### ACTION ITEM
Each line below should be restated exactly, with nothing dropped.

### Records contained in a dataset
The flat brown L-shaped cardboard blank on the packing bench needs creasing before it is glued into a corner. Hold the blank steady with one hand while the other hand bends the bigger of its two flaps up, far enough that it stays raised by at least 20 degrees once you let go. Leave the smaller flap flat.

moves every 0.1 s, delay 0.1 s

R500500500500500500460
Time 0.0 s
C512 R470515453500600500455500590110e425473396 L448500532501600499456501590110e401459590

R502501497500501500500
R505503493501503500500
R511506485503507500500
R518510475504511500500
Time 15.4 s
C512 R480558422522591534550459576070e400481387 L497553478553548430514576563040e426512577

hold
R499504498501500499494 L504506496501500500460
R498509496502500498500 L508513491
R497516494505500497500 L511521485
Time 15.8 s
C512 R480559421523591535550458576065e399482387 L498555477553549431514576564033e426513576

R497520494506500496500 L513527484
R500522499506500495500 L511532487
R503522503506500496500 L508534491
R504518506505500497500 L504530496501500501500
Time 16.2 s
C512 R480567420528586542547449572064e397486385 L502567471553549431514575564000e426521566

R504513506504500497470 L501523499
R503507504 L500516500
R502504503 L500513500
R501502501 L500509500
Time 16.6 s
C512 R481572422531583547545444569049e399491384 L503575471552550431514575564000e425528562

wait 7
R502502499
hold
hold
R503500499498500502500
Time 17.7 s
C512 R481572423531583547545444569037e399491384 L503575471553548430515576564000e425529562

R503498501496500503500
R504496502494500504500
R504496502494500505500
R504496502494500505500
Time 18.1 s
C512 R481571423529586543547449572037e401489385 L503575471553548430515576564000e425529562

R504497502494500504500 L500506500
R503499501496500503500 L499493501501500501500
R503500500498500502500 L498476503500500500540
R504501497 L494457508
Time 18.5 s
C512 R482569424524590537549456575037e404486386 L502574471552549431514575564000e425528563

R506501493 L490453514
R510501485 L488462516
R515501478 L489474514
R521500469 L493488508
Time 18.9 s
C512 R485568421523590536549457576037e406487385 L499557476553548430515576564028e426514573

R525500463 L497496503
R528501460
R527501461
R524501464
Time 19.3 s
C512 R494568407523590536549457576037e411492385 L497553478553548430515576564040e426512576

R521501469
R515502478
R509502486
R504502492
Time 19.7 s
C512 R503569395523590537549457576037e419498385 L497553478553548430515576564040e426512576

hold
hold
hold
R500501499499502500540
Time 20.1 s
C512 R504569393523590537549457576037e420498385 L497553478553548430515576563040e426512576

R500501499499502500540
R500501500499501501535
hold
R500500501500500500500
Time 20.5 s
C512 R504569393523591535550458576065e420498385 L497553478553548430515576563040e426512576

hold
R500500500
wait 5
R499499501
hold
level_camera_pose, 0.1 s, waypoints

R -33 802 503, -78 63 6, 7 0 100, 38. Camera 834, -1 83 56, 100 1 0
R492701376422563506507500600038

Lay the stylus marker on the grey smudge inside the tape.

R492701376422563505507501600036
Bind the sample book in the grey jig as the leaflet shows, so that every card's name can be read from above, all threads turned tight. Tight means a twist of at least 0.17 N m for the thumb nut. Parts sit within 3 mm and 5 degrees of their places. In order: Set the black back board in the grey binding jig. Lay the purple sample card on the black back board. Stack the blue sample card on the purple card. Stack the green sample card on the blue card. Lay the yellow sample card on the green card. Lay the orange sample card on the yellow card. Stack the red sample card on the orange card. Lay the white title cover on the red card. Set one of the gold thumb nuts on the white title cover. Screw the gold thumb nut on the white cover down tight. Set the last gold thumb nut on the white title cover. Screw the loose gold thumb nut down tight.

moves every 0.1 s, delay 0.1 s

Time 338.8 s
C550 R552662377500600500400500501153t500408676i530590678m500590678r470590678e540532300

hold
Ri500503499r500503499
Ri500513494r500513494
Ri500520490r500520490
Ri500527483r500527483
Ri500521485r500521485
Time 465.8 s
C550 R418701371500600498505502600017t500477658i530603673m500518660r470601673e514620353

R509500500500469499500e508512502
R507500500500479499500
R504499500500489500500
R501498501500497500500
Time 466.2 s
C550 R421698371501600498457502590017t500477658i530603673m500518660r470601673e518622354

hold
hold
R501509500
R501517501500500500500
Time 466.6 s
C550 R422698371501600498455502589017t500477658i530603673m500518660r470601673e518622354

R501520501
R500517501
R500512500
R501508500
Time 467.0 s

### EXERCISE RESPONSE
The flat brown L-shaped cardboard blank on the packing bench needs creasing before it is glued into a corner. Hold the blank steady with one hand while the other hand bends the bigger of its two flaps up, far enough that it stays raised by at least 20 degrees once you let go. Leave the smaller flap flat.

moves every 0.1 s, delay 0.1 s

R500500500500500500460
Time 0.0 s
C512 R470515453500600500455500590110e425473396 L448500532501600499456501590110e401459590

R502501497500501500500
R505503493501503500500
R511506485503507500500
R518510475504511500500
Time 15.4 s
C512 R480558422522591534550459576070e400481387 L497553478553548430514576563040e426512577

hold
R499504498501500499494 L504506496501500500460
R498509496502500498500 L508513491
R497516494505500497500 L511521485
Time 15.8 s
C512 R480559421523591535550458576065e399482387 L498555477553549431514576564033e426513576

R497520494506500496500 L513527484
R500522499506500495500 L511532487
R503522503506500496500 L508534491
R504518506505500497500 L504530496501500501500
Time 16.2 s
C512 R480567420528586542547449572064e397486385 L502567471553549431514575564000e426521566

R504513506504500497470 L501523499
R503507504 L500516500
R502504503 L500513500
R501502501 L500509500
Time 16.6 s
C512 R481572422531583547545444569049e399491384 L503575471552550431514575564000e425528562

wait 7
R502502499
hold
hold
R503500499498500502500
Time 17.7 s
C512 R481572423531583547545444569037e399491384 L503575471553548430515576564000e425529562

R503498501496500503500
R504496502494500504500
R504496502494500505500
R504496502494500505500
Time 18.1 s
C512 R481571423529586543547449572037e401489385 L503575471553548430515576564000e425529562

R504497502494500504500 L500506500
R503499501496500503500 L499493501501500501500
R503500500498500502500 L498476503500500500540
R504501497 L494457508
Time 18.5 s
C512 R482569424524590537549456575037e404486386 L502574471552549431514575564000e425528563

R506501493 L490453514
R510501485 L488462516
R515501478 L489474514
R521500469 L493488508
Time 18.9 s
C512 R485568421523590536549457576037e406487385 L499557476553548430515576564028e426514573

R525500463 L497496503
R528501460
R527501461
R524501464
Time 19.3 s
C512 R494568407523590536549457576037e411492385 L497553478553548430515576564040e426512576

R521501469
R515502478
R509502486
R504502492
Time 19.7 s
C512 R503569395523590537549457576037e419498385 L497553478553548430515576564040e426512576

hold
hold
hold
R500501499499502500540
Time 20.1 s
C512 R504569393523590537549457576037e420498385 L497553478553548430515576563040e426512576

R500501499499502500540
R500501500499501501535
hold
R500500501500500500500
Time 20.5 s
C512 R504569393523591535550458576065e420498385 L497553478553548430515576563040e426512576

hold
R500500500
wait 5
R499499501
hold
level_camera_pose, 0.1 s, waypoints

R -33 802 503, -78 63 6, 7 0 100, 38. Camera 834, -1 83 56, 100 1 0
R492701376422563506507500600038

Lay the stylus marker on the grey smudge inside the tape.

R492701376422563505507501600036
Bind the sample book in the grey jig as the leaflet shows, so that every card's name can be read from above, all threads turned tight. Tight means a twist of at least 0.17 N m for the thumb nut. Parts sit within 3 mm and 5 degrees of their places. In order: Set the black back board in the grey binding jig. Lay the purple sample card on the black back board. Stack the blue sample card on the purple card. Stack the green sample card on the blue card. Lay the yellow sample card on the green card. Lay the orange sample card on the yellow card. Stack the red sample card on the orange card. Lay the white title cover on the red card. Set one of the gold thumb nuts on the white title cover. Screw the gold thumb nut on the white cover down tight. Set the last gold thumb nut on the white title cover. Screw the loose gold thumb nut down tight.

moves every 0.1 s, delay 0.1 s

Time 338.8 s
C550 R552662377500600500400500501153t500408676i530590678m500590678r470590678e540532300

hold
Ri500503499r500503499
Ri500513494r500513494
Ri500520490r500520490
Ri500527483r500527483
Ri500521485r500521485
Time 465.8 s
C550 R418701371500600498505502600017t500477658i530603673m500518660r470601673e514620353

R509500500500469499500e508512502
R507500500500479499500
R504499500500489500500
R501498501500497500500
Time 466.2 s
C550 R421698371501600498457502590017t500477658i530603673m500518660r470601673e518622354

hold
hold
R501509500
R501517501500500500500
Time 466.6 s
C550 R422698371501600498455502589017t500477658i530603673m500518660r470601673e518622354

R501520501
R500517501
R500512500
R501508500
Time 467.0 s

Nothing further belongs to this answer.